Fig. 4.. A distinct set of chemosensory receptors is expressed in Prlr-OSNs.

(A) FPKM values of RNA-seq data from three different Prlr-GFP females. FPKM values >1 × 10⁻² are shown. Several key olfactory signal transduction genes [Cnga2 (cyclic nucleotide–gated channel alpha 2), Gnal (guanine nucleotide–binding protein G(olf) subunit alpha), Adcy3 (adenylate cyclase type 3), and Ano2 (anoctamin 2)] displayed high FPKM values. (B) FPKMs of Ors and Taars found in the Prlr-OSNs were plotted from the most abundant to the least. Mean of FPKMs from three replicates (line) and the SEM (filled) are shown. Ors and Taars with FPKMs higher than 40 were shown in the inset. (C) FPKMs of Ors and Taars found in all OSNs from an external bulk RNA-seq (GSE112352) were plotted from the most abundant to the least. FPKMs for top 71 genes were shown in inset. (D) In situ hybridization with probes for Ors on MOE sections from Prlr-GFP females. Olfr1348, Olfr1428, and Olfr672 (magenta) were coexpressed with Prlr/GFP (green) (white arrowheads). Scale bar, 10 μm.

Fig. 5.. Prolactin modulation of OSN responses.
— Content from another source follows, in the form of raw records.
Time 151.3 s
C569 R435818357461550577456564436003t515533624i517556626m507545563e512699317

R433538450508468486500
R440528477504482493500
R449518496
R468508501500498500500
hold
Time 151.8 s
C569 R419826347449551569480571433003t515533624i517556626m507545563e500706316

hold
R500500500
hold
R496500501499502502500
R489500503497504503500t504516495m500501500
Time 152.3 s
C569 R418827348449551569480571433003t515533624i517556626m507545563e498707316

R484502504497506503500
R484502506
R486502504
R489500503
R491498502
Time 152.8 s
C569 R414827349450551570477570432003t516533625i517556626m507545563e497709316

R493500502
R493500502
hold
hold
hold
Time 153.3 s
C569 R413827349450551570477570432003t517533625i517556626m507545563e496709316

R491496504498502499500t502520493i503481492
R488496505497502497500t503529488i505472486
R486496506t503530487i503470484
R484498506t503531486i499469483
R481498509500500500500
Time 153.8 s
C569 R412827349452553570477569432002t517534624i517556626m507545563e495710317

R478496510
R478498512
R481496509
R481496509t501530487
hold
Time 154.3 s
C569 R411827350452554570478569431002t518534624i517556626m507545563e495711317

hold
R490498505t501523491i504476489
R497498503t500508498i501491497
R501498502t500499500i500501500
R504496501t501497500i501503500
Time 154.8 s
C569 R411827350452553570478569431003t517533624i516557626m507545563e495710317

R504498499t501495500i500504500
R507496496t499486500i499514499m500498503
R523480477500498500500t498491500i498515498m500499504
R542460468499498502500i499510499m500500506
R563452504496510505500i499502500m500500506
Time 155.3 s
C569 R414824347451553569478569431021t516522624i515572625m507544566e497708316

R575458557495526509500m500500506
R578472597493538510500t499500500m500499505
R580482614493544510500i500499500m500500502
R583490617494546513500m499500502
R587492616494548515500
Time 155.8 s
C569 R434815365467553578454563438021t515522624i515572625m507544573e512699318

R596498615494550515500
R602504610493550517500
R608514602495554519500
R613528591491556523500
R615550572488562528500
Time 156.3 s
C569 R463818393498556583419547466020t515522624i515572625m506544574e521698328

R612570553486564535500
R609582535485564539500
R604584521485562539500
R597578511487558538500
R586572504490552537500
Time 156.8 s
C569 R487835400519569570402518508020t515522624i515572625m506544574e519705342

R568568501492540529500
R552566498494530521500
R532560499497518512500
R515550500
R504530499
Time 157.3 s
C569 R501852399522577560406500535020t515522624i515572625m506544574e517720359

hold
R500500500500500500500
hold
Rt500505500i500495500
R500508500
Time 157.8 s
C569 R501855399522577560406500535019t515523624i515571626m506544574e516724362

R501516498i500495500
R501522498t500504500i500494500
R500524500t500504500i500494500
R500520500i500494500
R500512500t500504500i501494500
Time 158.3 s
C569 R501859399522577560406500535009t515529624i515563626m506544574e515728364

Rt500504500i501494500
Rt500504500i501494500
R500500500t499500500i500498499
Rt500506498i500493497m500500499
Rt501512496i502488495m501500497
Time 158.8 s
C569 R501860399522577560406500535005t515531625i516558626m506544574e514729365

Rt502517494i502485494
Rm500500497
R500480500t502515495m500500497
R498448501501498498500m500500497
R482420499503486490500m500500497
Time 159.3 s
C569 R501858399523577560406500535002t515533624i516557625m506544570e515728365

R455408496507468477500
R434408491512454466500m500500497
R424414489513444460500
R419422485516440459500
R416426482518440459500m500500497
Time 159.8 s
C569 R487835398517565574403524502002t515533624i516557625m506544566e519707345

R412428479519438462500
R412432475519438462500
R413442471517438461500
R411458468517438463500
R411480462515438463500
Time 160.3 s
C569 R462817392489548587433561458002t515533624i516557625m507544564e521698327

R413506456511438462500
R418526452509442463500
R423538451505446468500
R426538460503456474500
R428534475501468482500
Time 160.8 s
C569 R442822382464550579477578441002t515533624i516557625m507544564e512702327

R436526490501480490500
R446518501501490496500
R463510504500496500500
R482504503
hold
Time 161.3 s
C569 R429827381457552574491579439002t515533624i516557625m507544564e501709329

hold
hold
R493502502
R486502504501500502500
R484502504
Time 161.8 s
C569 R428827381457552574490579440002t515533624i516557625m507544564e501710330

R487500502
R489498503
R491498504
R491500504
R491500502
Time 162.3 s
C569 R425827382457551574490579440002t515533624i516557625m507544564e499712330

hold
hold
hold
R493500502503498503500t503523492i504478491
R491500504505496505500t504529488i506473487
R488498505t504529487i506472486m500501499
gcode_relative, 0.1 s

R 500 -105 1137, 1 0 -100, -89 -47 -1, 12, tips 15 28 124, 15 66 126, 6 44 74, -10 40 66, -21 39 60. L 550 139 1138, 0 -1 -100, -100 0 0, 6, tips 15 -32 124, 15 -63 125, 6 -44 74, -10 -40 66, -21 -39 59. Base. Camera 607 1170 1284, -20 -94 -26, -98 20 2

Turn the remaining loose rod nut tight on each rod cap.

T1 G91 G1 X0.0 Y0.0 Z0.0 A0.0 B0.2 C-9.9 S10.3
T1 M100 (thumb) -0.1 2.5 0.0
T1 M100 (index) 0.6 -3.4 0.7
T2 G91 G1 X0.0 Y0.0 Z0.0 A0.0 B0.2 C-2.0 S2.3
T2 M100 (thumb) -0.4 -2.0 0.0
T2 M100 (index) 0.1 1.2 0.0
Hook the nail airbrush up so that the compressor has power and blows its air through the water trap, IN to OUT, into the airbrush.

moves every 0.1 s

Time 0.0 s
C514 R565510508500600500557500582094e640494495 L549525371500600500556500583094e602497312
(A) Representative traces of normalized GCaMP3 responses to 100 nM IPA, prolactin (PRL; 500 ng/ml), and combination IPA + PRL. ACSF as control application at the beginning of measurements. (B) Heatmaps of normalized fluorescence intensities from 192 neurons. Vertical lines show corresponding substance application. Bottom: Time periods taken for Ca²⁺ response analysis (15 s before and after substance application). Time frame number indicates each different substance application. Neuron presentation order in the heatmaps was changed according to analysis of Ca²⁺ responses from (C). (C) Ca²⁺ response analysis. Neurons were clustered by their correlation of responses to IPA, PRL, and PRL + IPA. (C) Top: 3D plot of the ΔFluorescent z scores from 192 neurons (calculated with the central formula; applied substances indicated on the 3D plot axes). One circle represents each neuron, collected into clusters (color coded). For every cluster, the corresponding line and coefficient of determination (R²) represents the best linear fit (first principal component) between responses. Clustering based on the correlation matrix [heatmap; (C), middle and right] is presented as a color-coded bar. All the ΔFluorescent z scores for all application cases; time frames for ACSF (1), IPA (2), PRL (3), PRL + IPA (4) are seen as a heatmap [(C), left], where 192 neurons were clustered by their responses (color-coded bar). Histogram [(C), bottom and right] shows normalized ΔFluorescent z scores to ACSF and all responses (IPA, PRL, and PRL + IPA values collected together). The 95% quantile (red line, q_0.975, for ACSF distribution) was taken as a cutoff for “significant” responses. (D) Response variability. Pie chart (inner circle) shows percentage of neurons responding to IPA, PRL, and IPA + PRL [types of responses are listed on the right; color-coding matches clustering from (C)]. Pie chart outer sectors show percentage of neurons with responses above the cutoff [compared to control (ACSF) responses, determined in (C)].